This software was built with Processing during the Spring 2006 semester at ITP in Dan Shiffman's courses: Programming from A to Z, and The Nature of Code. The parsing, spidering, and Bayesian filtering code comes directly from Dan's weekly exercises. I would have never been able to figure any of this stuff out if it weren't for Dan's unparalleled ability to explain advanced programming concepts to people like me.

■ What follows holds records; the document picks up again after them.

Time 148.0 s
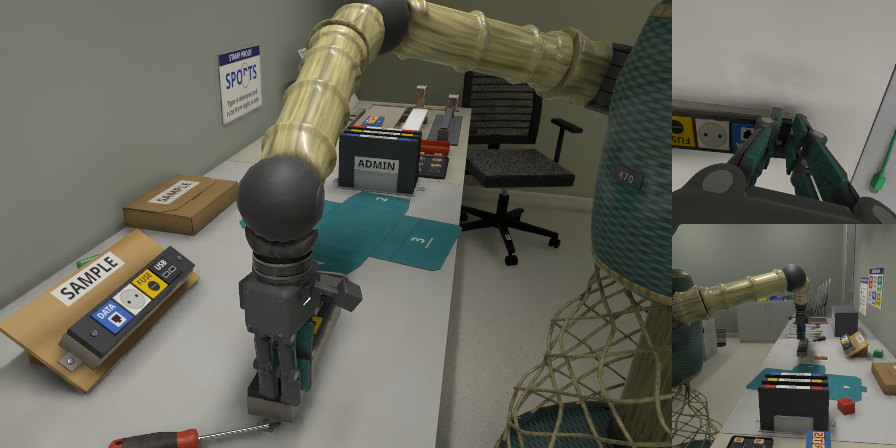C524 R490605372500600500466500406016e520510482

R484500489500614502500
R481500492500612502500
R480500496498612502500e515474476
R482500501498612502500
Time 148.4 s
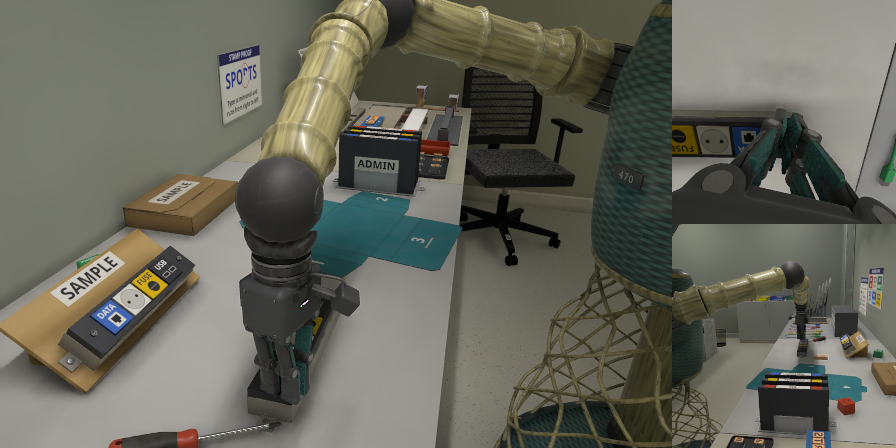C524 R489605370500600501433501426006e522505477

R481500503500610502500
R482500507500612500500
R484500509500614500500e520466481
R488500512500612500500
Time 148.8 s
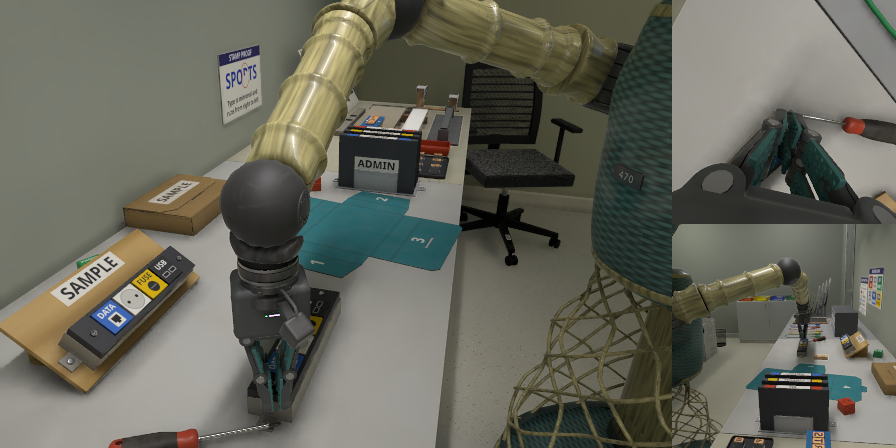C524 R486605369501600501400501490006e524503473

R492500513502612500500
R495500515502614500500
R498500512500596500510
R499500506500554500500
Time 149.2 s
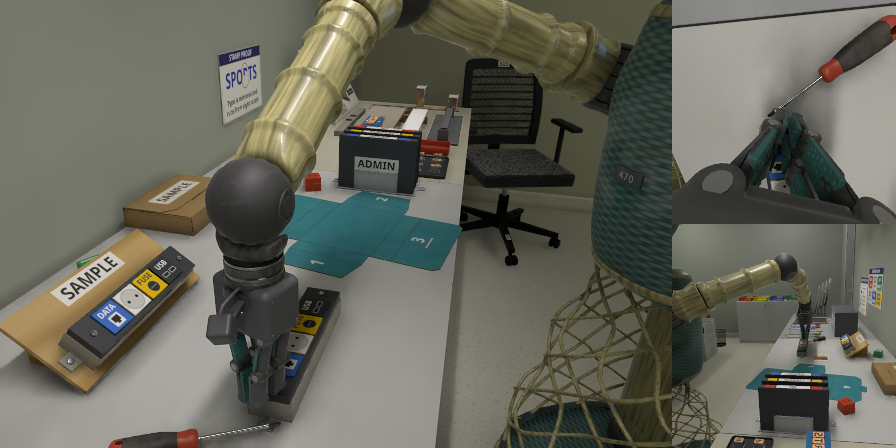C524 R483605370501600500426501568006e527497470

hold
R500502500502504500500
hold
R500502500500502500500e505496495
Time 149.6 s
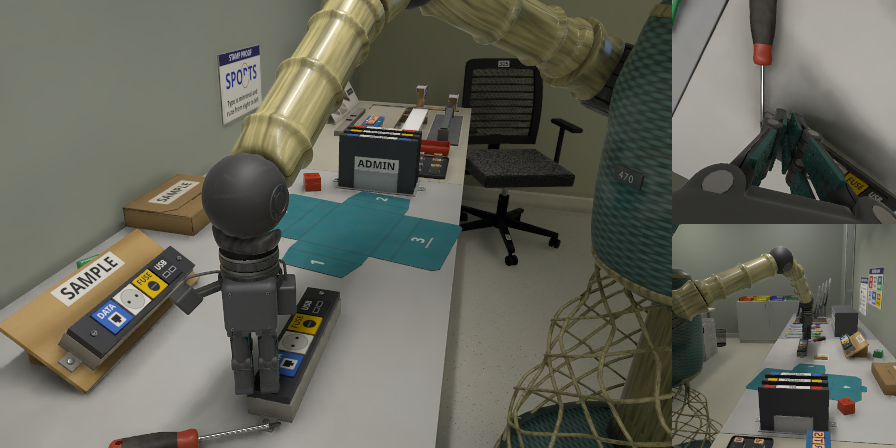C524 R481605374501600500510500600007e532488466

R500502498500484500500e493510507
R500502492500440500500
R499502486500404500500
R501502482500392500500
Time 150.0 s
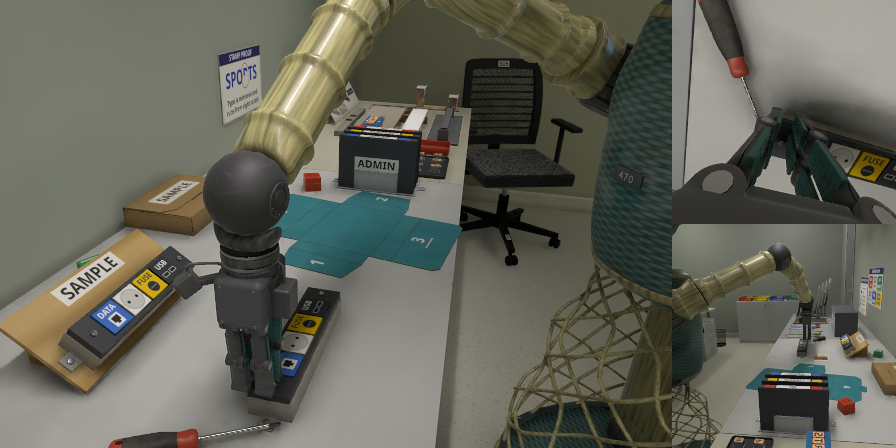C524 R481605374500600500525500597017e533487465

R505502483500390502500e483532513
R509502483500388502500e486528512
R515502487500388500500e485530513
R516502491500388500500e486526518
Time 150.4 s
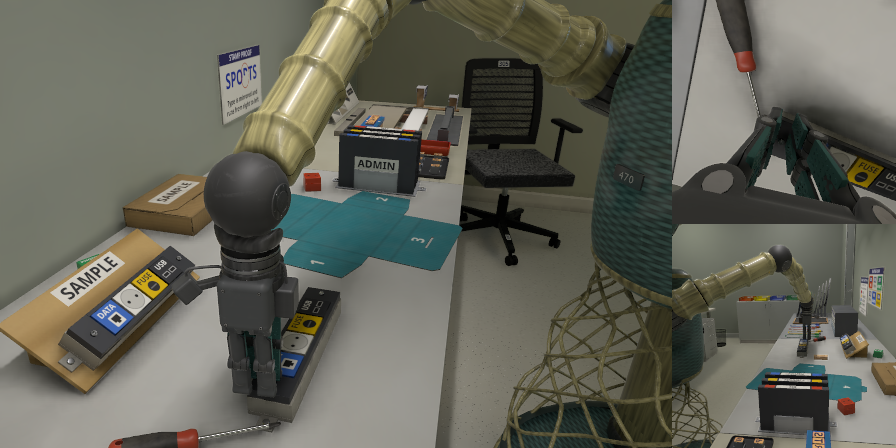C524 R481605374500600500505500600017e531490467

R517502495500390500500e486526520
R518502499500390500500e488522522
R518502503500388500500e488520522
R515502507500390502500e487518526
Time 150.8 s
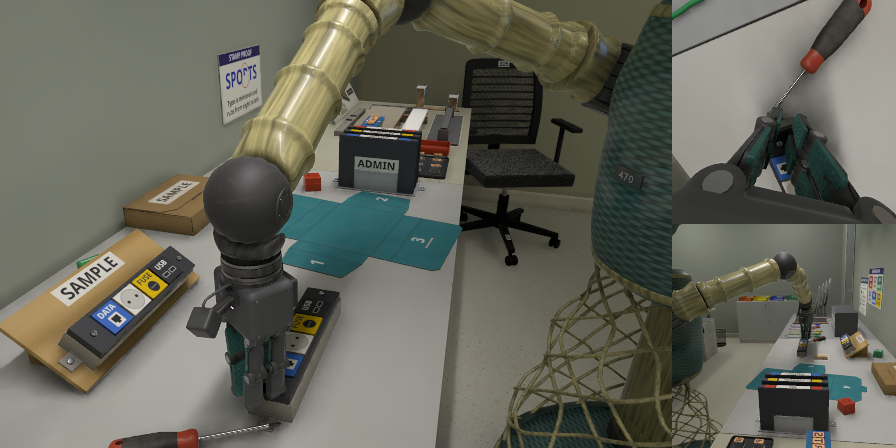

We've been told that we are in the midst of an "information revolution" and that "aggregate human knowledge" is doubling at an exponential rate. But what and where is all of this information? Much of it is simply our own conversations with each other. We gossip about each other, complain about popular culture, and argue about politics as we always have, except now we're using computers to do it. We are filling databases with terabytes of vernacular language. We generally consider the majority or this language to be noise because it's not relevant to whatever task may be at hand. We're letting the software we use frame our conception of the data. However, if we make new software we can begin to form new conceptions. If we conceive of these databases not only as information to be searched and sorted through, but as a vast new landscape of recorded human experience we can begin to render them as such. This software looks for conversational language on the web, based on a search query, and generates large-format social landscapes using a set of programmatic drawing assets.

Looking For Conversations

The software accepts a command-line search query which uses the Google API to scrape the web for content. As it searches, certain web pages are prioritized (social-software sites like myspace, online forums, blogs), and others are skipped over (news sites, wikipedia entries). This content is collected, parsed, and broken down into small one or two sentence snippets. A bayesian filter then checks each snippet to see if it qualifies as vernacular language. The filter works in the same way as a spam filter: it compares the snippet to a collection of "good" text, and to a collection of "bad" text, and then disregards the "bad" (in this case the "good" is vernacular language and the "bad" is a collection of articles, essays, and other expository writing samples). The result is an array of small conversational blurbs.

Generating A Landscape

Originally, my intent was to explore algorithms for visually displaying these language blurbs spatially by letting them self-organize into conversation clusters. I devised a silly and contrived method of assigning each blurb a personality value based on its content. My hope was that I could generate new and interesting conversations with bits of dialog culled from entirely different online spaces. When I implemented this algorithm I was pleased with the compositions, but not only did the software take too long to run, but the resulting conversation clusters seemed arbitrary. In the end, I created an algorithm that simply generated the conversation clusters randomly. The effect was the same and it was much more efficient.

Drawing Programmatically

The blurbs are rendered using a set of programmatic drawing assets. For each blurb, a figurative representation and a block of text is rendered. The diversity of the figurative representations is achieved by assigning probabilities to the different elements that make up the figure (there's a 30% chance that any given figure's shoes will have heels). The text blocks are rendered using a programmatic type-face which simply draws each blurb a little differently each time. At this point the probabilities and the algorithms used to generate the drawings are not tied to the content of the language they are rendering in any way. I'm currently exploring new ways to connect the drawing algorithms to the content of the drawings.